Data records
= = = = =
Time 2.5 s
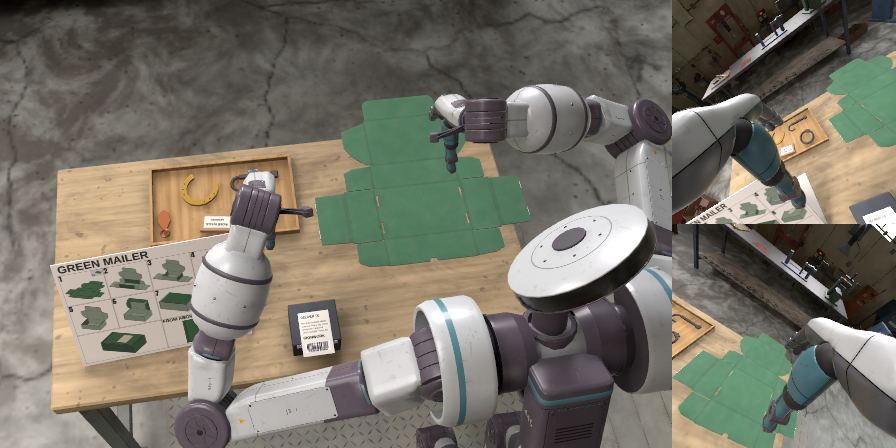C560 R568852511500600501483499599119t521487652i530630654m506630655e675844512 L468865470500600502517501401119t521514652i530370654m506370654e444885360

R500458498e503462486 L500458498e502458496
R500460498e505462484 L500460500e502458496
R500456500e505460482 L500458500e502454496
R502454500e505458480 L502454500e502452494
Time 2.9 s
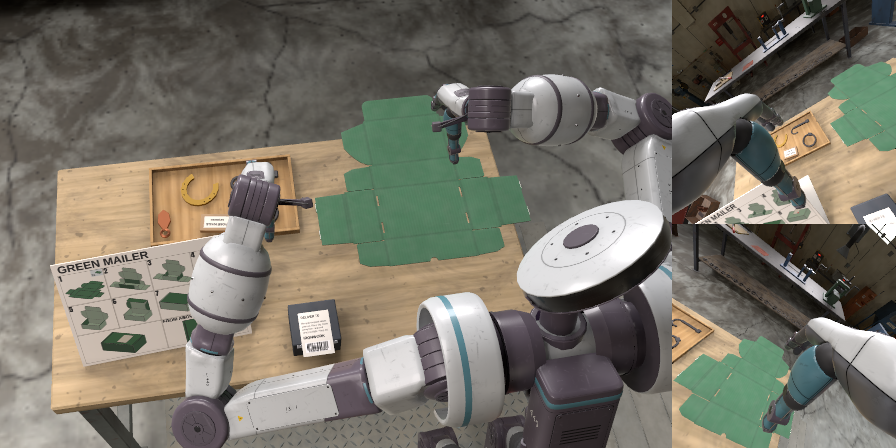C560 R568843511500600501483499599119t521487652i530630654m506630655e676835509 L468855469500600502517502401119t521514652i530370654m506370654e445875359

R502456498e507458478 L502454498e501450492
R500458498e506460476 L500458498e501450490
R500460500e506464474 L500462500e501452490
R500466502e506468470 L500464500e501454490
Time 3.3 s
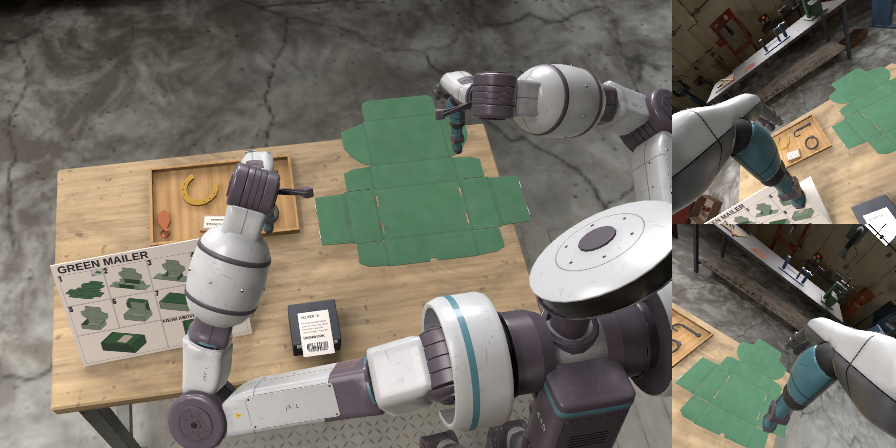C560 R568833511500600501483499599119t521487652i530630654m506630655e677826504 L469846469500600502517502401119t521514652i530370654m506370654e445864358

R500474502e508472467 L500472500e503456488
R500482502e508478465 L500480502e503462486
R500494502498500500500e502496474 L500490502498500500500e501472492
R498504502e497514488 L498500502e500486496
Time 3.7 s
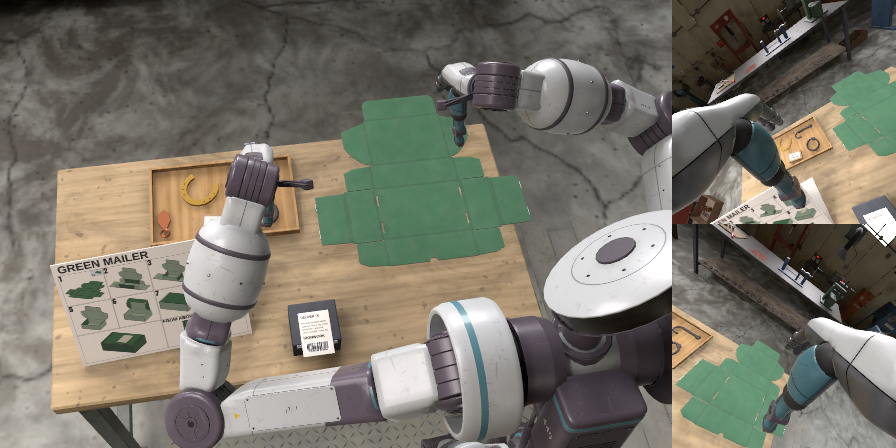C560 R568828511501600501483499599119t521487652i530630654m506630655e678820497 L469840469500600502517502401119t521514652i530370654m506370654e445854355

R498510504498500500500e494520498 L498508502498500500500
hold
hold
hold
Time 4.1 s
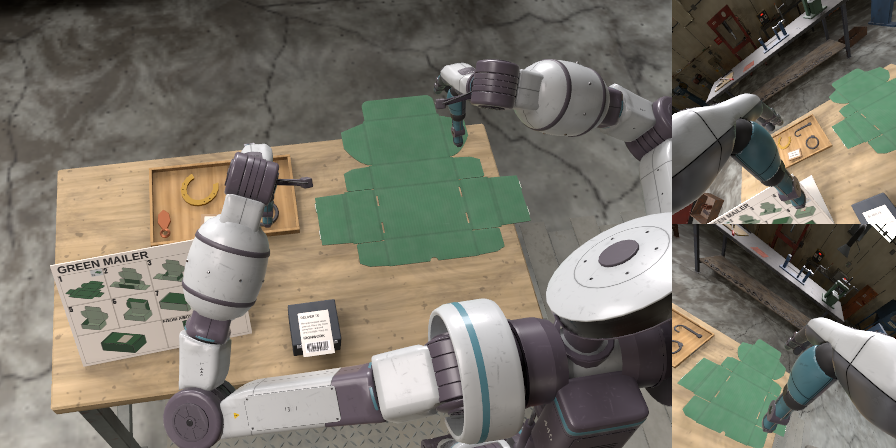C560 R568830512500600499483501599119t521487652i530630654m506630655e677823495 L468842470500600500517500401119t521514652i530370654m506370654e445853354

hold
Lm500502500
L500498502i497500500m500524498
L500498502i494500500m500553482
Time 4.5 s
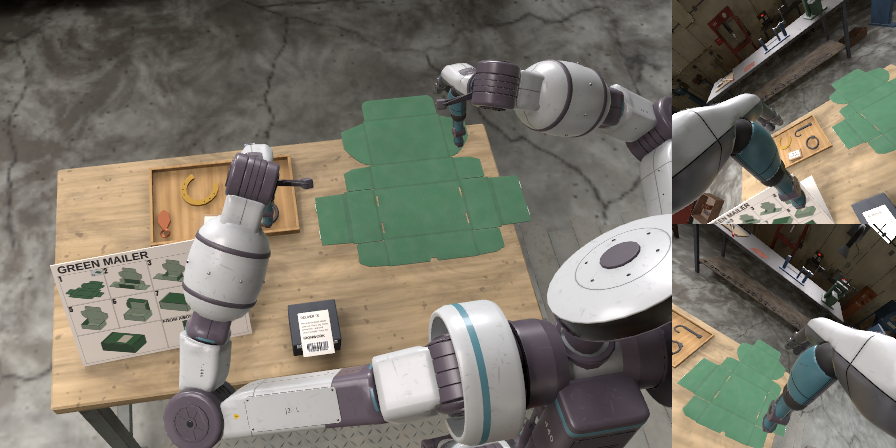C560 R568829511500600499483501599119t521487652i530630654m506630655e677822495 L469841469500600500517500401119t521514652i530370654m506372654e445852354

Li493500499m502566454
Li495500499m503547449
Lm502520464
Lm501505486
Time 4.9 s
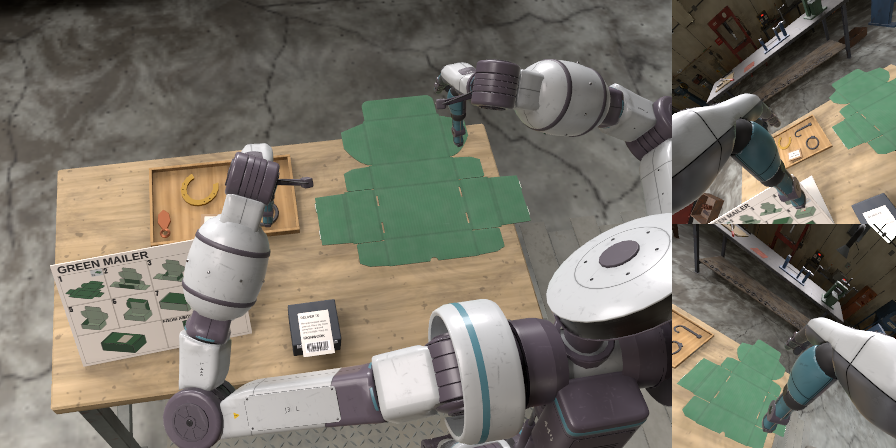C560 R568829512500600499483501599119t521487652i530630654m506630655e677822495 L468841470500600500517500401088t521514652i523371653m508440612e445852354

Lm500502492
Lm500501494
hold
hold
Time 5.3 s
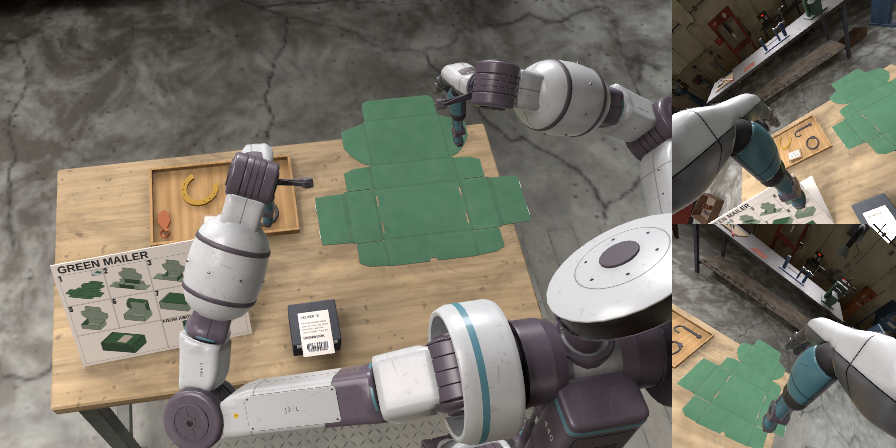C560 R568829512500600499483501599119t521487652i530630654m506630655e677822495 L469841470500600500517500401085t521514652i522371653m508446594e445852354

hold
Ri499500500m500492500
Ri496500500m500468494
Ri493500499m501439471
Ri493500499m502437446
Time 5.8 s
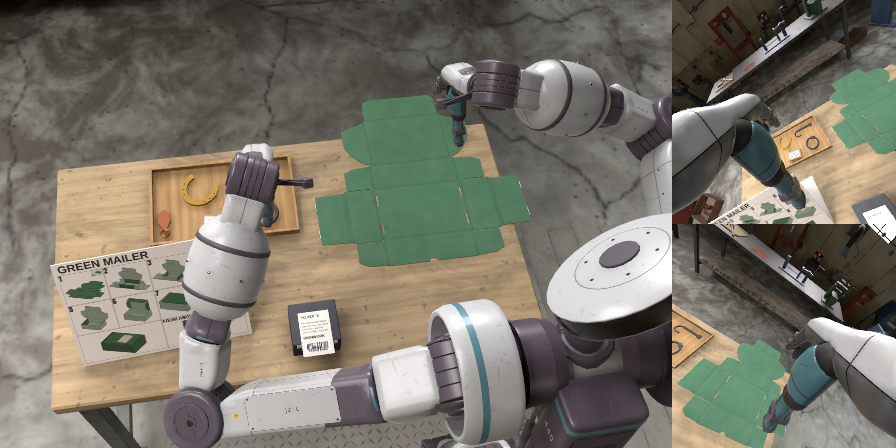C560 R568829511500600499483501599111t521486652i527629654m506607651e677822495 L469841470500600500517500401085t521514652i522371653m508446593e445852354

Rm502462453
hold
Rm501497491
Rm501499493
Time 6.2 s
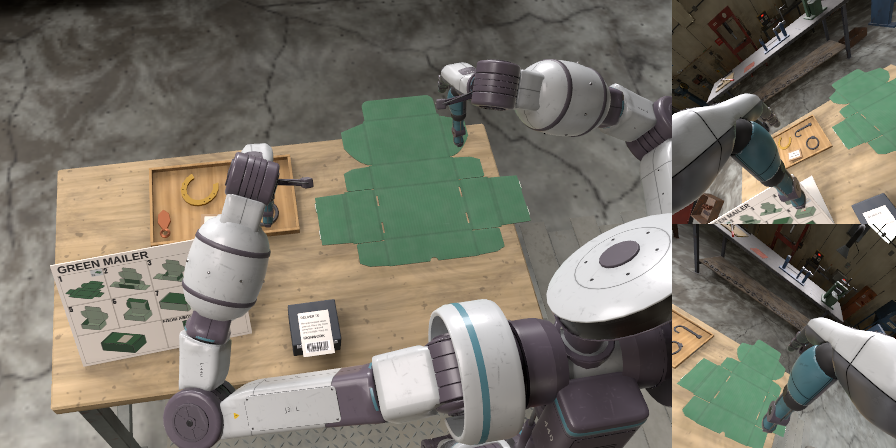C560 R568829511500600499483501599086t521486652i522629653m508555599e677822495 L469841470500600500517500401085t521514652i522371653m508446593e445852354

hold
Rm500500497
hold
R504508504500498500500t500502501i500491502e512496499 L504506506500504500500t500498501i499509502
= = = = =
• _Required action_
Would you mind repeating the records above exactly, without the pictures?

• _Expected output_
Time 2.5 s
C560 R568852511500600501483499599119t521487652i530630654m506630655e675844512 L468865470500600502517501401119t521514652i530370654m506370654e444885360

R500458498e503462486 L500458498e502458496
R500460498e505462484 L500460500e502458496
R500456500e505460482 L500458500e502454496
R502454500e505458480 L502454500e502452494
Time 2.9 s
C560 R568843511500600501483499599119t521487652i530630654m506630655e676835509 L468855469500600502517502401119t521514652i530370654m506370654e445875359

R502456498e507458478 L502454498e501450492
R500458498e506460476 L500458498e501450490
R500460500e506464474 L500462500e501452490
R500466502e506468470 L500464500e501454490
Time 3.3 s
C560 R568833511500600501483499599119t521487652i530630654m506630655e677826504 L469846469500600502517502401119t521514652i530370654m506370654e445864358

R500474502e508472467 L500472500e503456488
R500482502e508478465 L500480502e503462486
R500494502498500500500e502496474 L500490502498500500500e501472492
R498504502e497514488 L498500502e500486496
Time 3.7 s
C560 R568828511501600501483499599119t521487652i530630654m506630655e678820497 L469840469500600502517502401119t521514652i530370654m506370654e445854355

R498510504498500500500e494520498 L498508502498500500500
hold
hold
hold
Time 4.1 s
C560 R568830512500600499483501599119t521487652i530630654m506630655e677823495 L468842470500600500517500401119t521514652i530370654m506370654e445853354

hold
Lm500502500
L500498502i497500500m500524498
L500498502i494500500m500553482
Time 4.5 s
C560 R568829511500600499483501599119t521487652i530630654m506630655e677822495 L469841469500600500517500401119t521514652i530370654m506372654e445852354

Li493500499m502566454
Li495500499m503547449
Lm502520464
Lm501505486
Time 4.9 s
C560 R568829512500600499483501599119t521487652i530630654m506630655e677822495 L468841470500600500517500401088t521514652i523371653m508440612e445852354

Lm500502492
Lm500501494
hold
hold
Time 5.3 s
C560 R568829512500600499483501599119t521487652i530630654m506630655e677822495 L469841470500600500517500401085t521514652i522371653m508446594e445852354

hold
Ri499500500m500492500
Ri496500500m500468494
Ri493500499m501439471
Ri493500499m502437446
Time 5.8 s
C560 R568829511500600499483501599111t521486652i527629654m506607651e677822495 L469841470500600500517500401085t521514652i522371653m508446593e445852354

Rm502462453
hold
Rm501497491
Rm501499493
Time 6.2 s
C560 R568829511500600499483501599086t521486652i522629653m508555599e677822495 L469841470500600500517500401085t521514652i522371653m508446593e445852354

hold
Rm500500497
hold
R504508504500498500500t500502501i500491502e512496499 L504506506500504500500t500498501i499509502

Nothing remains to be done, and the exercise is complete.